一、GPU虚拟化简介

GPU是一种用于矩阵计算的PCIe设备，一般用于解码、渲染和科学计算等并行计算场景，不同场景对GPU使用方式不同，使用的加速库也各不相同，本文提到的GPU虚拟化主要针对科学计算场景，使用的加速库为nvidia cuda。

从用户角度，GPU虚拟化可以简单分为两种类型，虚拟机层面的虚拟化和容器层面的虚拟化。虚拟机层面的虚拟化是将GPU硬件设备虚拟给多个KVM虚拟机使用，各个虚拟机独立安装驱动，这样既保证了虚拟机内的GPU功能完备又实现GPU资源的隔离和共享，唯一缺点就是资源损耗相对较大。容器层面的虚拟化则有两个思路，一个是将GPU纳入cgroup管理，目前尚未有成熟的提案，短期内难以实现，二是基于GPU驱动封装实现，用户根据需要对驱动的某些关键接口（如显存分配、cuda thread创建等）进行封装劫持，在劫持过程中限制用户进程对计算资源的使用，此类方案缺点是兼容性依赖于厂商驱动，但是整体方案较为轻量化，性能损耗极小。GPUManager即为第二类容器层面的虚拟化方案，本文主要介绍GPUManager方案原理和部署流程。

二、GPUManager架构介绍

GPUManager是一个运行在k8s上的GPU虚拟化方案，了解GPUManager方案架构前我们先看一下k8s对异构资源的支持。1.6版本开始，k8s的in-tree代码里开始引入Nvidia GPU相关的代码，但不支持GPU调度无法在实际生产环境中使用，为了满足越来越多的异构资源（如GPU、Infiniband、FPGA等）使用需求，1.8版本社区提出了Extended Resource和Device Plugin方案，以OutOfTree形式支持异构资源的调度和映射。
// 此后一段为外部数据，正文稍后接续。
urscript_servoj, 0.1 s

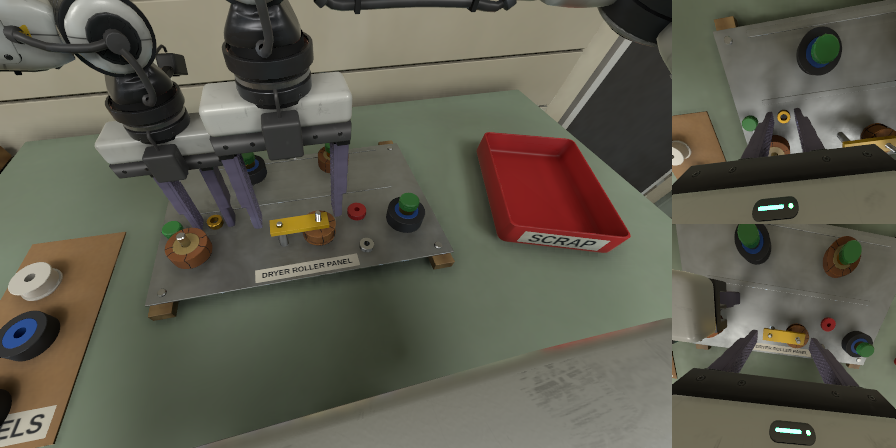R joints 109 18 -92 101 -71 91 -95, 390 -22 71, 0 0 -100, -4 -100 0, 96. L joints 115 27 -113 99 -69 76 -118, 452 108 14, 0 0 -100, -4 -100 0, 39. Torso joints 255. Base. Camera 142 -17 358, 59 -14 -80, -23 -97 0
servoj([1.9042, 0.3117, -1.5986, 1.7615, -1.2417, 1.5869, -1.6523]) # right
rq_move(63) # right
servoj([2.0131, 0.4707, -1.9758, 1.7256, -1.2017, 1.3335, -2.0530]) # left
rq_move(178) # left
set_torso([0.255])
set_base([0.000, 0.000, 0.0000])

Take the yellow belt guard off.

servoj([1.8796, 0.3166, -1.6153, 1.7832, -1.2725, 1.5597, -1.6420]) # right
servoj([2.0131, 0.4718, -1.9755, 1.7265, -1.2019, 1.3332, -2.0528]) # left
GPUManager是腾讯自研的容器层GPU虚拟化方案，除兼容Nvidia 官方插件的GPU资源管理功能外，还增加碎片资源调度、GPU调度拓扑优化、GPU资源Quota等功能，在容器层面实现了GPU资源的化整为零，而在原理上仅使用了wrap library和linux动态库链接技术，就实现了GPU 算力和显存的上限隔离。

在工程设计上，GPUManager方案包括三个部分，cuda封装库vcuda、k8s device plugin 插件gpu-manager-daemonset和k8s调度插件gpu-quota-admission。

vcuda库是一个对nvidia-ml和libcuda库的封装库，通过劫持容器内用户程序的cuda调用限制当前容器内进程对GPU和显存的使用

gpu-manager-daemonset是标准的k8s device plugin，实现了GPU拓扑感知、设备和驱动映射等功能。GPUManager支持共享和独占两种模式，当负载里tencent.com/vcuda-core request 值在0~100情况下，采用共享模式调度，优先将碎片资源集中到一张卡上，当负载里的tencent.com/vcuda-core request为100的倍数时，采用独占模式调度，gpu-manager-daemonset会根据GPU拓扑结构生成GPU卡的拓扑树，选择最优的结构（距离最短的叶子节点）进行调度分配。需要注意的是GPUManager仅支持0~100和100的整数倍的GPU需求调度，无法支持150，220类的非100整数倍的GPU需求调度。每张 GPU 卡一共有100个单位的资源，仅支持0 - 1的小数卡，以及1的倍数的整数卡设置。显存资源是以256MiB为最小的一个单位的分配显存。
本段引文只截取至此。